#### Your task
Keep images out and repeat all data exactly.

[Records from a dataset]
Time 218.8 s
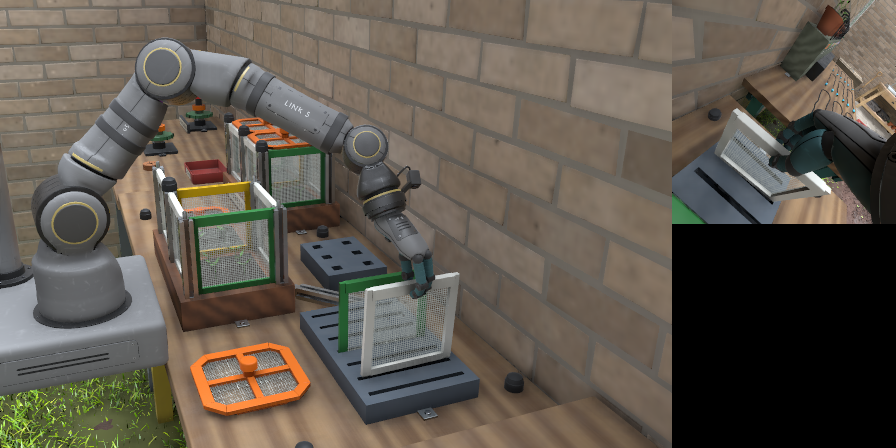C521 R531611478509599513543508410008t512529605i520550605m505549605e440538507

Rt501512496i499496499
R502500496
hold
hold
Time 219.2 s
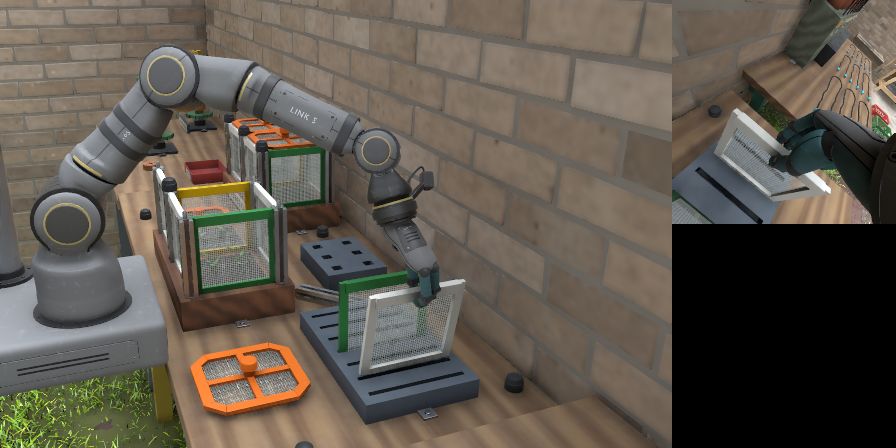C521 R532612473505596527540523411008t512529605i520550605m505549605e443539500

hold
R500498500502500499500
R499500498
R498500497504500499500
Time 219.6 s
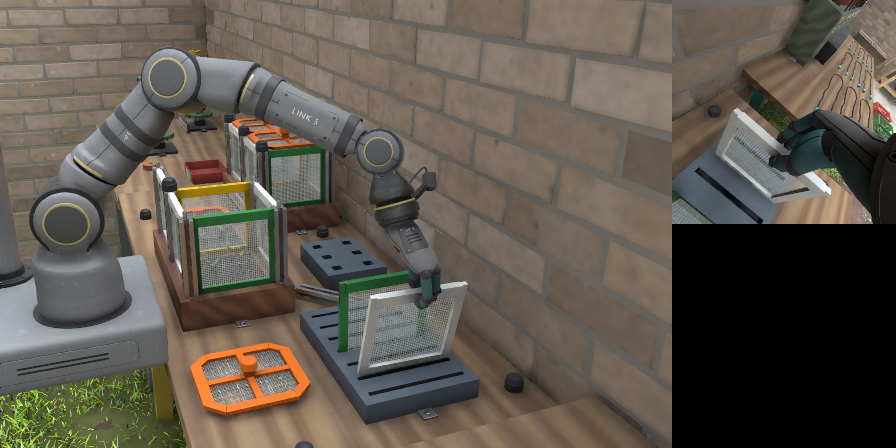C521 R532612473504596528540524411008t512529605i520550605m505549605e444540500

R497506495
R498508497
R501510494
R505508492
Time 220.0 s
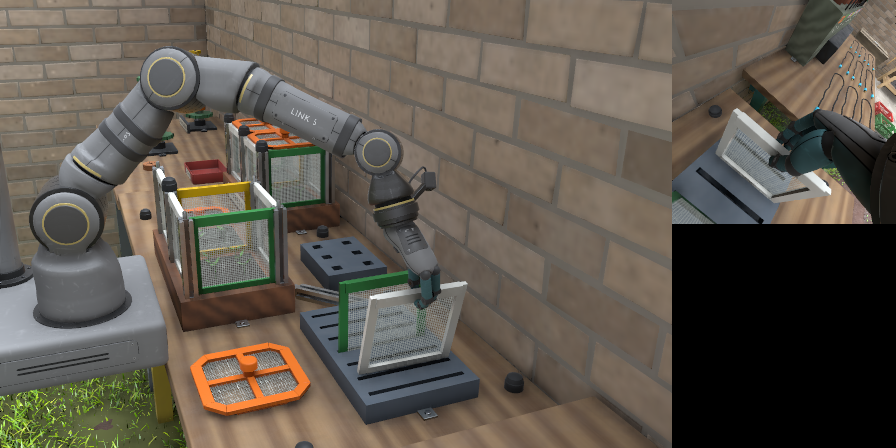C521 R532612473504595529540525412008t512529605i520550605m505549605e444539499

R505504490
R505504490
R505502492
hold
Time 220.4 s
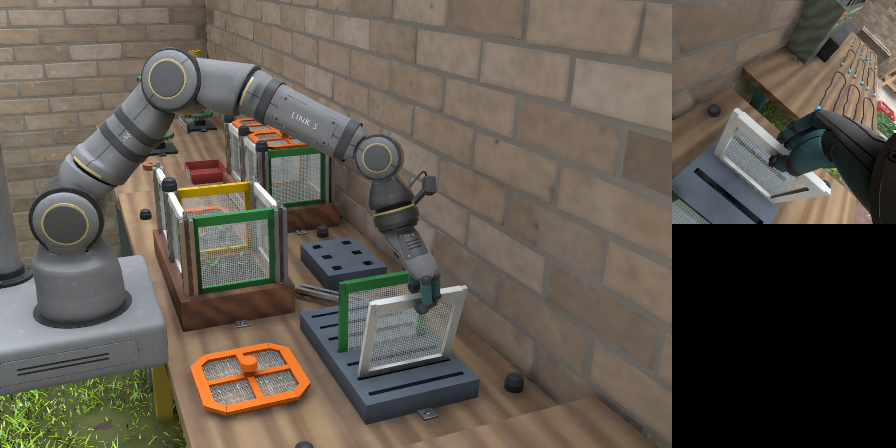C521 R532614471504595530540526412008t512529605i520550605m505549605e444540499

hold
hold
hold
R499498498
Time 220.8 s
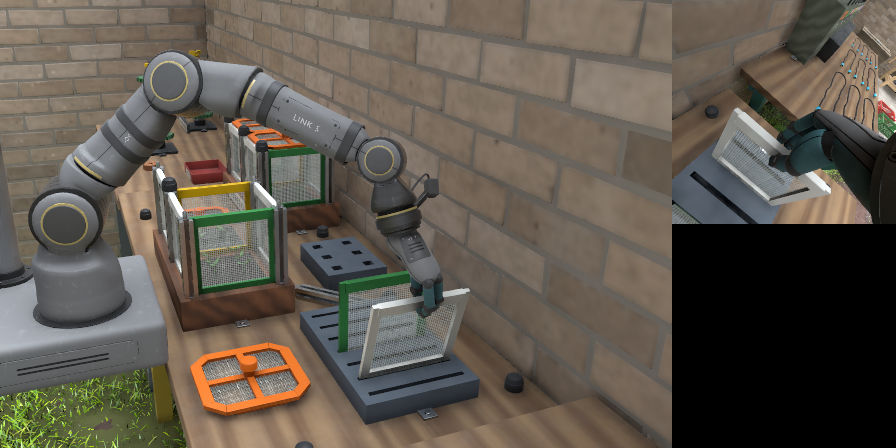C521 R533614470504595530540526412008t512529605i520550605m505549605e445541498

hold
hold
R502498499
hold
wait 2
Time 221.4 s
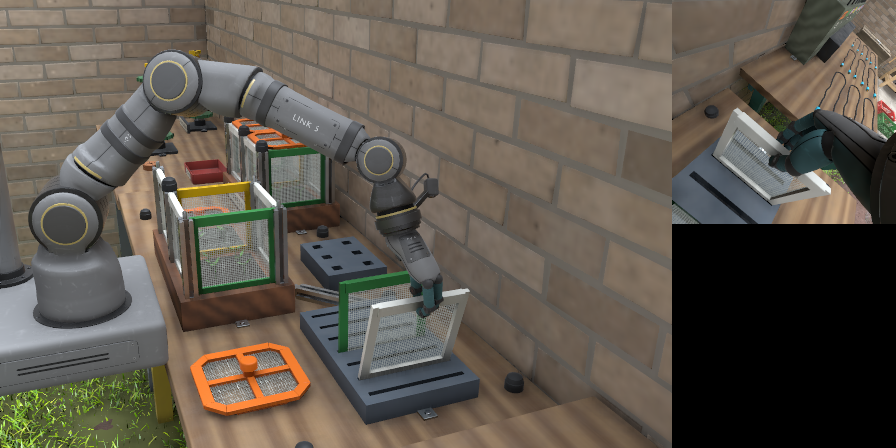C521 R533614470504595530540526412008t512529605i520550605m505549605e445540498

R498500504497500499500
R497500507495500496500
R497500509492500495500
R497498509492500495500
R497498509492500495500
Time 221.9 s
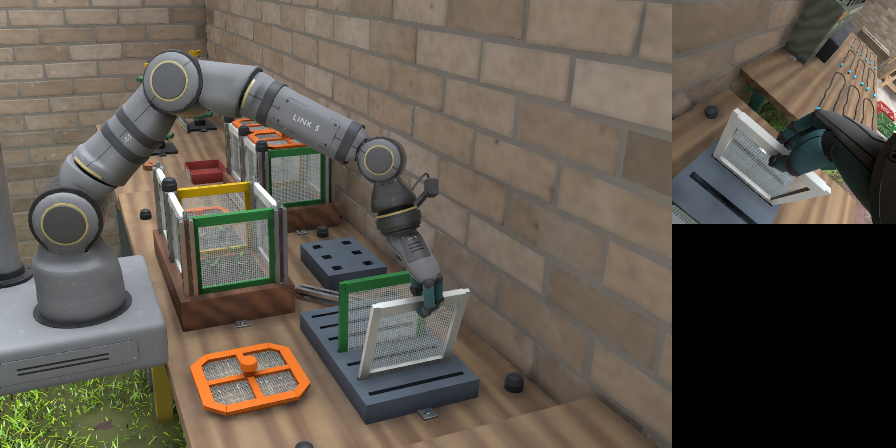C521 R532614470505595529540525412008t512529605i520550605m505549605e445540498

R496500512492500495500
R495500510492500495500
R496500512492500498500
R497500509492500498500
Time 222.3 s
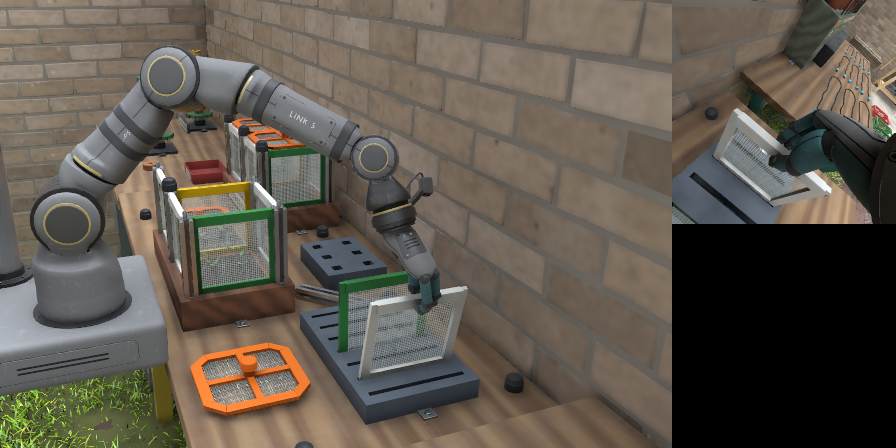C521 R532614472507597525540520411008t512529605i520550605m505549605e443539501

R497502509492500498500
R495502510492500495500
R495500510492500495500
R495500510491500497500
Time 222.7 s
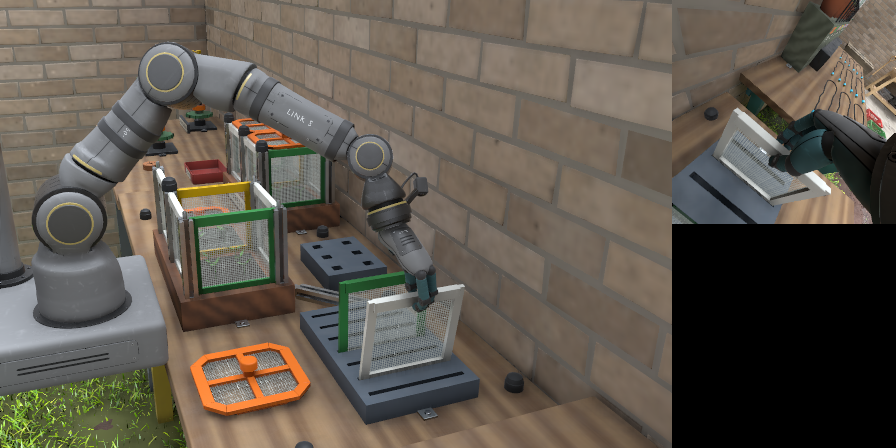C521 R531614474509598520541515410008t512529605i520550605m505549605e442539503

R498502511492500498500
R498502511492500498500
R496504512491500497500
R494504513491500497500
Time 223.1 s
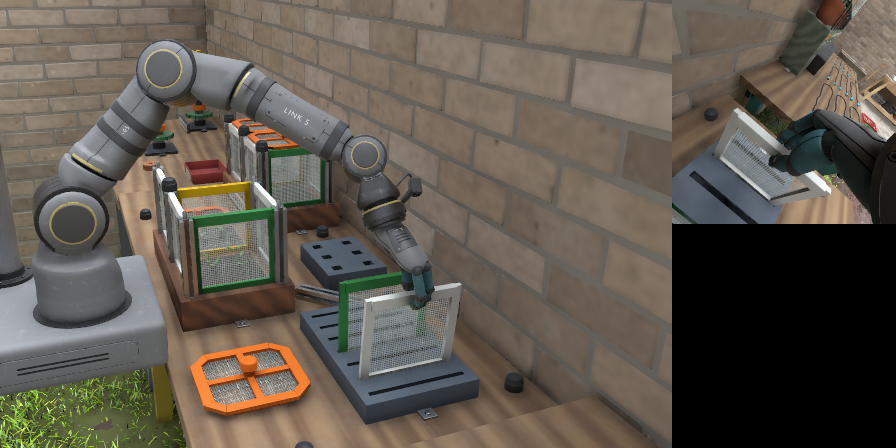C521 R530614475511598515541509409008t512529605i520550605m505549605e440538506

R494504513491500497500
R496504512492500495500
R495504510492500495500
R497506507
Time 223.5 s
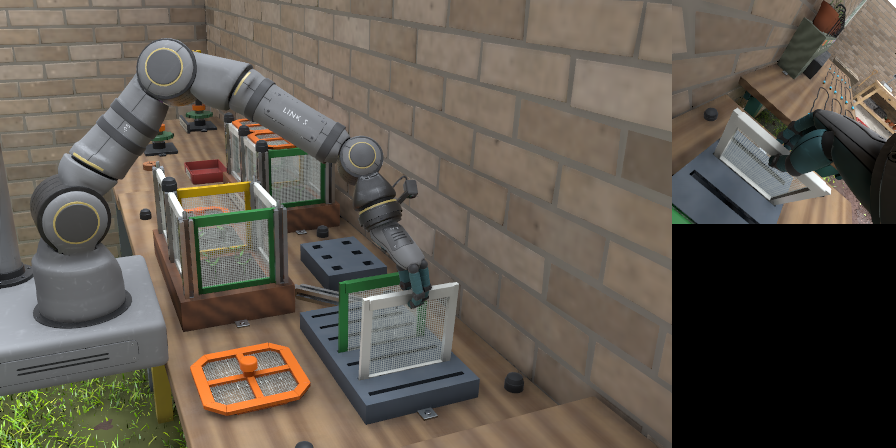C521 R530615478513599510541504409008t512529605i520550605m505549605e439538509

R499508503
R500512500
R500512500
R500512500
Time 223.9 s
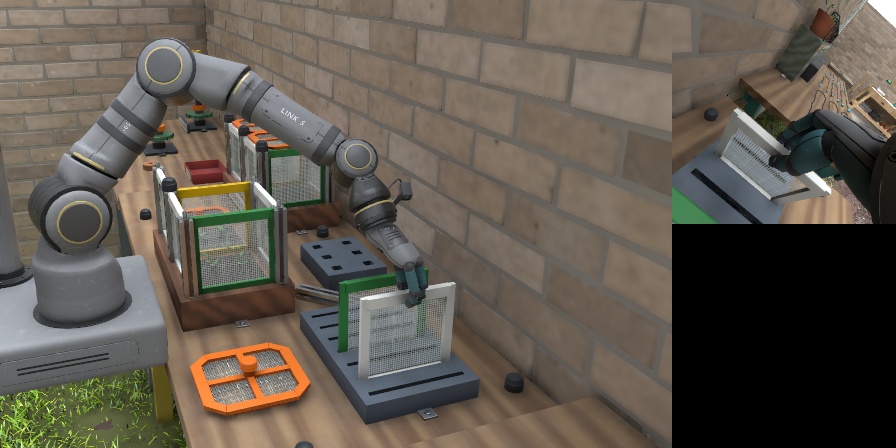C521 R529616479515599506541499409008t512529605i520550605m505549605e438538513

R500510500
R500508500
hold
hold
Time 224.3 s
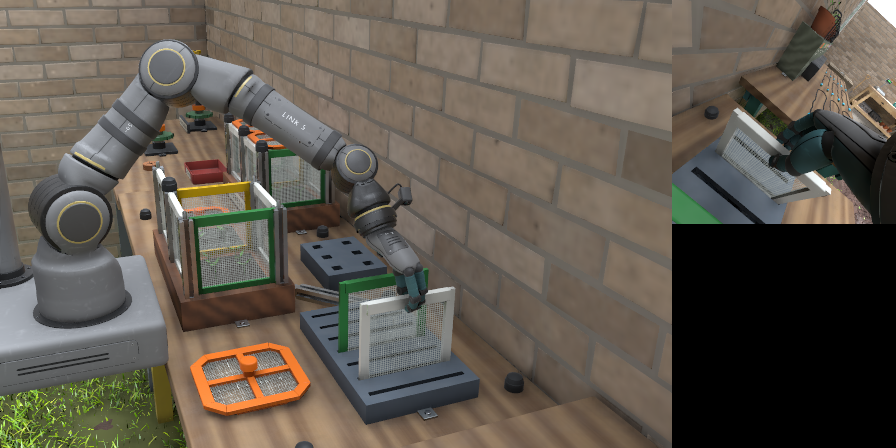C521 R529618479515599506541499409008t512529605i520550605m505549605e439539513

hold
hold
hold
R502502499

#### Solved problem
Time 218.8 s
C521 R531611478509599513543508410008t512529605i520550605m505549605e440538507

Rt501512496i499496499
R502500496
hold
hold
Time 219.2 s
C521 R532612473505596527540523411008t512529605i520550605m505549605e443539500

hold
R500498500502500499500
R499500498
R498500497504500499500
Time 219.6 s
C521 R532612473504596528540524411008t512529605i520550605m505549605e444540500

R497506495
R498508497
R501510494
R505508492
Time 220.0 s
C521 R532612473504595529540525412008t512529605i520550605m505549605e444539499

R505504490
R505504490
R505502492
hold
Time 220.4 s
C521 R532614471504595530540526412008t512529605i520550605m505549605e444540499

hold
hold
hold
R499498498
Time 220.8 s
C521 R533614470504595530540526412008t512529605i520550605m505549605e445541498

hold
hold
R502498499
hold
wait 2
Time 221.4 s
C521 R533614470504595530540526412008t512529605i520550605m505549605e445540498

R498500504497500499500
R497500507495500496500
R497500509492500495500
R497498509492500495500
R497498509492500495500
Time 221.9 s
C521 R532614470505595529540525412008t512529605i520550605m505549605e445540498

R496500512492500495500
R495500510492500495500
R496500512492500498500
R497500509492500498500
Time 222.3 s
C521 R532614472507597525540520411008t512529605i520550605m505549605e443539501

R497502509492500498500
R495502510492500495500
R495500510492500495500
R495500510491500497500
Time 222.7 s
C521 R531614474509598520541515410008t512529605i520550605m505549605e442539503

R498502511492500498500
R498502511492500498500
R496504512491500497500
R494504513491500497500
Time 223.1 s
C521 R530614475511598515541509409008t512529605i520550605m505549605e440538506

R494504513491500497500
R496504512492500495500
R495504510492500495500
R497506507
Time 223.5 s
C521 R530615478513599510541504409008t512529605i520550605m505549605e439538509

R499508503
R500512500
R500512500
R500512500
Time 223.9 s
C521 R529616479515599506541499409008t512529605i520550605m505549605e438538513

R500510500
R500508500
hold
hold
Time 224.3 s
C521 R529618479515599506541499409008t512529605i520550605m505549605e439539513

hold
hold
hold
R502502499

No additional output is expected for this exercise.